More than that – supplies to the European continent can not be advantageous for the American side either, as buying prices in Asian markets, where the demand for liquefied gas is booming, are traditionally much higher than in Europe. Under such conditions, it would be far more reasonable to sell commodities to Japan or China, which is so interested in the US product that it did not even include it in the list of commodities charged in the midst of the trade war with Washington.
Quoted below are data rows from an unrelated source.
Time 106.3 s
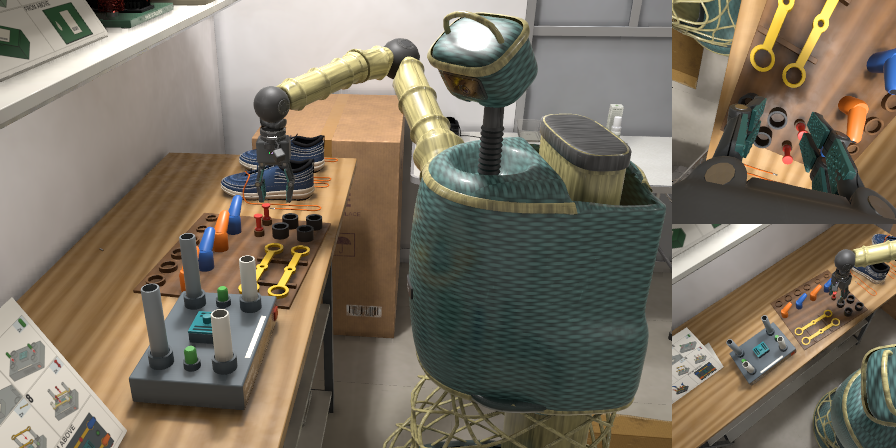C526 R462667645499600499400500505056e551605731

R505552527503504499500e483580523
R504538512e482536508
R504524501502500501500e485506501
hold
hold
Added to all this, what would be the real intention of the United States in this energetic “crusade” across the European continent? The opinion of the market analysts is unanimous: from the economic point of view, it has no advantage at all, even because of geographic distance. In this context, the answer seems to be just one – the political factor.

It is further reinforced by the fact that the US Congress has proposed to the European Union a $1 billion grant to help “reduce dependence” on Russian commodities. Was it this sum that secured the price so surprisingly cheap that Piotr Wozniak announced? In the context of increasing US efforts to increase its presence in Europe, no matter what it costs, it is likely to.

Anyway, for now the prospect of the whole of Europe redirecting its imports of gas to the US supplier at the expense of its economy seems very clear. Proof of this was a rather harsh reaction from several EU countries in response to the US attempt to penalize those who collaborate with Russia on the Nord Stream 2 project. In fact, the market, when free, is governed by its own laws, and these are not always consonant with politics.